Facts & Fictions about Hearing Loss

Facts & Fictions about Hearing Loss

In Hearing Health, Hearing Loss, Research by Dr. Jason Leyendecker

Dr. Jason Leyendecker
Latest posts by Dr. Jason Leyendecker (see all)

In the last ten years, awareness of our hearing wellbeing has come a long way, but there are still many misunderstandings surrounding hearing loss. Do you still think that only the elderly suffer from hearing loss? Or believe your doctor would notice whether you have a physical routine problem with your hearing? If you still believe these things, then it’s time to dispel some myths.

Here, we dismantle some of the common myths when it comes to hearing loss.

Fiction: Hearing loss is only a concern for older adults.

When exposed to excessively loud noise levels, no matter what age you’d be, irreversible hearing loss will occur.
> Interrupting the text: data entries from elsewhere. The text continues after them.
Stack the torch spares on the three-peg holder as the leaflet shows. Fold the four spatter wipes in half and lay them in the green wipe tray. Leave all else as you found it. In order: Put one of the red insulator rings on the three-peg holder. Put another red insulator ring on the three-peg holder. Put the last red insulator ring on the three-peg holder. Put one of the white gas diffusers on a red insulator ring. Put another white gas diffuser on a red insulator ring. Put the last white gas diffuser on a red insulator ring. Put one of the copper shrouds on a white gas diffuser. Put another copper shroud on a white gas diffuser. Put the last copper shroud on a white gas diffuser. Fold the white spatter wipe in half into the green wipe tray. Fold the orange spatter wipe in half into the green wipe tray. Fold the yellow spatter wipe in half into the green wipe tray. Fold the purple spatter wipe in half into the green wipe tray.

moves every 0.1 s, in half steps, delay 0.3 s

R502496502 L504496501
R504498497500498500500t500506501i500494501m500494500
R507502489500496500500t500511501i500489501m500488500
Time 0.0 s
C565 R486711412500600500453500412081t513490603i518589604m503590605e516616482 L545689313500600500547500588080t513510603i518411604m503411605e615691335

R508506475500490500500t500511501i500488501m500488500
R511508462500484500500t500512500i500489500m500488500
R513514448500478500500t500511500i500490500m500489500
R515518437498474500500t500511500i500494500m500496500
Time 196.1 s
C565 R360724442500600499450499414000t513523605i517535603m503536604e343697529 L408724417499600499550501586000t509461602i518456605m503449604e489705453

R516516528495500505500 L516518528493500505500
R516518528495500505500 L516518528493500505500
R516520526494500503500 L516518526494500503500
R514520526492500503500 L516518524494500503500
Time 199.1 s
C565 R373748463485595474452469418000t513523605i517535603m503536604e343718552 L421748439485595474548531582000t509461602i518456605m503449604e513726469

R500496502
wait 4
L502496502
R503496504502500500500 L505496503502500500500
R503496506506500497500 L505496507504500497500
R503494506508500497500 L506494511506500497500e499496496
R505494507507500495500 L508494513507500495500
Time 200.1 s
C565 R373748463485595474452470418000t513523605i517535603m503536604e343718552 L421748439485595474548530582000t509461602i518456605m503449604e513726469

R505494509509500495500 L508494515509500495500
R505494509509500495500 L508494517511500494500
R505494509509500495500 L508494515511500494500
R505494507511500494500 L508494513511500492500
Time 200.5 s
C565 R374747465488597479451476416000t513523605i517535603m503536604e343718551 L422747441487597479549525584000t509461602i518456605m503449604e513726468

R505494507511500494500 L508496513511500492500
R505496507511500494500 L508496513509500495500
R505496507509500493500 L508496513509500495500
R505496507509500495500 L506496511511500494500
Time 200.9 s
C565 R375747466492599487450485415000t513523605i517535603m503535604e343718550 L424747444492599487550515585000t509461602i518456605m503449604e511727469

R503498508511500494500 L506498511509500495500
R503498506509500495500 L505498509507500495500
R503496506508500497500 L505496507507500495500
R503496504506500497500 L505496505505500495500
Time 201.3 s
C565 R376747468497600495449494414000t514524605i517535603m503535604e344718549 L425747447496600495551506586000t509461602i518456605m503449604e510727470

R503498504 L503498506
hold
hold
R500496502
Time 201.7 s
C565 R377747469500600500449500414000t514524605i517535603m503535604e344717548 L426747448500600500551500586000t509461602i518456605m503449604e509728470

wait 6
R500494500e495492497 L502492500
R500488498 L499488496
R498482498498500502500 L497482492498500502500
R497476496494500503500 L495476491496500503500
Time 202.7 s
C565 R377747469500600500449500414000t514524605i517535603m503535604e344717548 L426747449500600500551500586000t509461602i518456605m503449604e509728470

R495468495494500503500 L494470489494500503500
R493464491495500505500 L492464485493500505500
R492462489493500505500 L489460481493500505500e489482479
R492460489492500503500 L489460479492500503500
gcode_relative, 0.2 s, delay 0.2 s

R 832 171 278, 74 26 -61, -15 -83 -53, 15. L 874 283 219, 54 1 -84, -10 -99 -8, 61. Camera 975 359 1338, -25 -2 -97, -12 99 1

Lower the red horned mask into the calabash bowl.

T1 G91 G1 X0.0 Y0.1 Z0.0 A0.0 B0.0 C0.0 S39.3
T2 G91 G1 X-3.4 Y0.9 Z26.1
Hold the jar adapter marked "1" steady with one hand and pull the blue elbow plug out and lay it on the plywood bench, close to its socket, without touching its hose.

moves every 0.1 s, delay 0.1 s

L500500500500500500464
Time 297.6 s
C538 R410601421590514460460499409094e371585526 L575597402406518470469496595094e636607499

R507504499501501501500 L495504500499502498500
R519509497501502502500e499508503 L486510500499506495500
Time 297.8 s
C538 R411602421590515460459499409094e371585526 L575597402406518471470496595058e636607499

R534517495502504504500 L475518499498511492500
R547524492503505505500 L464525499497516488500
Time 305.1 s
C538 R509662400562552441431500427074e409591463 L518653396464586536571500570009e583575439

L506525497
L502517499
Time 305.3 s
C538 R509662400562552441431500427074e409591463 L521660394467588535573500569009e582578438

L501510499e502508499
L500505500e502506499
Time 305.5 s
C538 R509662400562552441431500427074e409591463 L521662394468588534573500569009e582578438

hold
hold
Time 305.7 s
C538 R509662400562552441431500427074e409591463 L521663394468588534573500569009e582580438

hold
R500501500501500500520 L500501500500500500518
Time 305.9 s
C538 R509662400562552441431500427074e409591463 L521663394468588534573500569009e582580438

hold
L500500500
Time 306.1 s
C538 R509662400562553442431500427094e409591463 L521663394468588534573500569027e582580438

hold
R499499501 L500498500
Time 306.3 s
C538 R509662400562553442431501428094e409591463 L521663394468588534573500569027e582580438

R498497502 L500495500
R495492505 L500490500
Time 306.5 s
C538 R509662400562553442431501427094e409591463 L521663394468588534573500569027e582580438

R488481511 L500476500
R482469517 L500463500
While several consistently noisy occupations are regulated by federal law, daily life provides ample opportunities to damage your hearing. This could include public transport or even the appliances in your home.

Although our audition is more easily damaged as we age, a large proportion of hearing loss due to age occurs as a result of gradual damage in our lives. This is cumulative and will build up throughout one’s life.

Fiction: I don’t work in a noisy place, so my risk is low.

Here’s what you need to remember: you always have a sense of hearing. Think about it: even when all the other reasons have been disengaged, you wake up to your alarm clock. This means that you will also be exposed to whatever sounds are around you.

Hearing risks are also mutating. Previously the largest source of noise-induced hearing loss was to be found in the workplace. With the success of hearing protection programs and federal laws, noise risks are now mainly to be found in the leisure sphere. Are you a music lover, recreational shooter, or just like to listen to music on your headphones? You might be endangering your hearing and not even realize it.

Fiction: If I had hearing loss, wouldn’t my doctor tell me?

Did your doctor administer a hearing test on you the last time you went for your physical? The likelihood is not, because few physicians do so. Your doctor will often rely on you to identify any health problems that they can research and treat.

You wouldn’t expect your doctor to detect cavities in your teeth in a physical routine, so it stands that they wouldn’t detect any hearing changes in you unless very evident. And it is unlikely to be visible, given the quiet, one-on-one conditions in which you usually visit your physician.

Hearing health professionals are specially trained in conducting hearing tests, evaluating hearing loss, and prescribing treatment. It’s best to see one and make an appointment if you’ve noticed changes in your hearing.

Fiction: If I had hearing loss, I would know about it.

Self-diagnosis is practically impossible when it comes to the earliest signs of hearing loss. This is because hearing loss happens quite differently from what one would expect.

Instead of reducing volume all-around, hearing loss starts as a sound distortion. Some sounds come out loud and clear, just like they have ever been. Yet, slowly, it will become more and more difficult to understand speech— it may seem as if everyone suddenly began to mumble. This is because people tend to lose specific frequencies that are used in speech sounds.

Fiction: Hearing aids are only if your hearing loss is severe.

When you suffer from hearing loss symptoms and leave them untreated, your condition can worsen, causing permanent damage. If the normal hearing cycle is disrupted, the brain has to relearn the sound.

Diagnosing your hearing loss early and treating it with hearing aids is the most efficient way to help your mind continue to register and interpret sounds naturally.

Hearing aids increase your ability to hear sounds but do not return impaired hearing to its normal state. But the wearer is more likely to have a great experience with the correct guidance, proper fitting, and fine-tuning. Its efficacy often depends on the degree of hearing impairment the individual has. The more hearing loss is treated, the worse the permanent damage is, so it is up to you to get checked and get yourself treated before too much damage is done.